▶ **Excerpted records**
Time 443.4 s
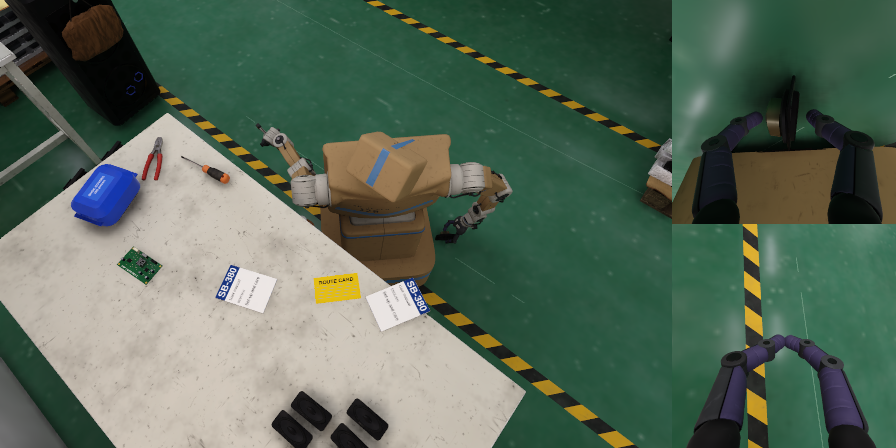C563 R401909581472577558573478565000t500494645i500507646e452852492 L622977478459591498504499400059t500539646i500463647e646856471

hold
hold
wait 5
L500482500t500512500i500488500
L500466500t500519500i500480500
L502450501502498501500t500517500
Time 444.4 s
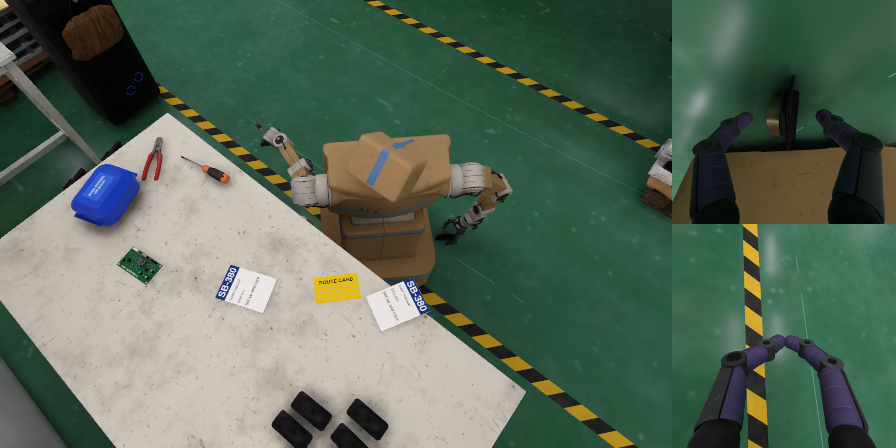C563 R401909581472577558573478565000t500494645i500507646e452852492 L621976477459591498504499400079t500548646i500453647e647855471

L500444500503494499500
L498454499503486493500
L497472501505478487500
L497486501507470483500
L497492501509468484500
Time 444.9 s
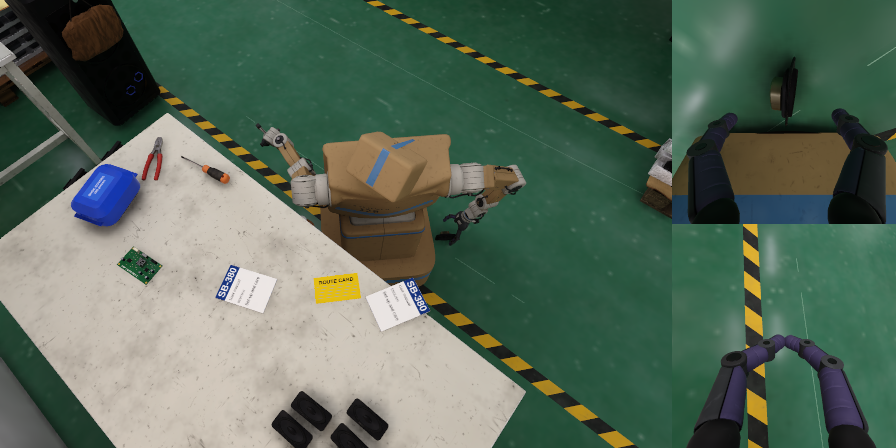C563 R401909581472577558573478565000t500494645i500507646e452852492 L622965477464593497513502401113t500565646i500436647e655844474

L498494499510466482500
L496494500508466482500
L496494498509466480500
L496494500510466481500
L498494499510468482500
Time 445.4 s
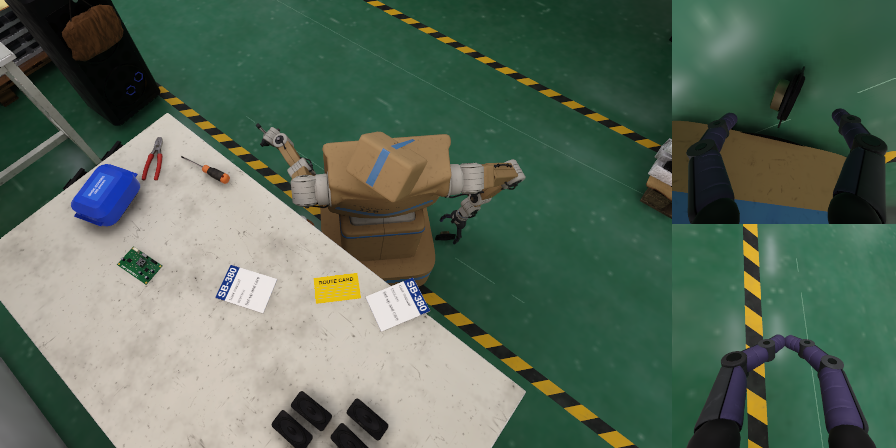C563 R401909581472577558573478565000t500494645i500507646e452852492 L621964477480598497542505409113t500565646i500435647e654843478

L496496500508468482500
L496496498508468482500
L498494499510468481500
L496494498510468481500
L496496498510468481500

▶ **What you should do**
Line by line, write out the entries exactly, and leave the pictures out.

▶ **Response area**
Time 443.4 s
C563 R401909581472577558573478565000t500494645i500507646e452852492 L622977478459591498504499400059t500539646i500463647e646856471

hold
hold
wait 5
L500482500t500512500i500488500
L500466500t500519500i500480500
L502450501502498501500t500517500
Time 444.4 s
C563 R401909581472577558573478565000t500494645i500507646e452852492 L621976477459591498504499400079t500548646i500453647e647855471

L500444500503494499500
L498454499503486493500
L497472501505478487500
L497486501507470483500
L497492501509468484500
Time 444.9 s
C563 R401909581472577558573478565000t500494645i500507646e452852492 L622965477464593497513502401113t500565646i500436647e655844474

L498494499510466482500
L496494500508466482500
L496494498509466480500
L496494500510466481500
L498494499510468482500
Time 445.4 s
C563 R401909581472577558573478565000t500494645i500507646e452852492 L621964477480598497542505409113t500565646i500435647e654843478

L496496500508468482500
L496496498508468482500
L498494499510468481500
L496494498510468481500
L496496498510468481500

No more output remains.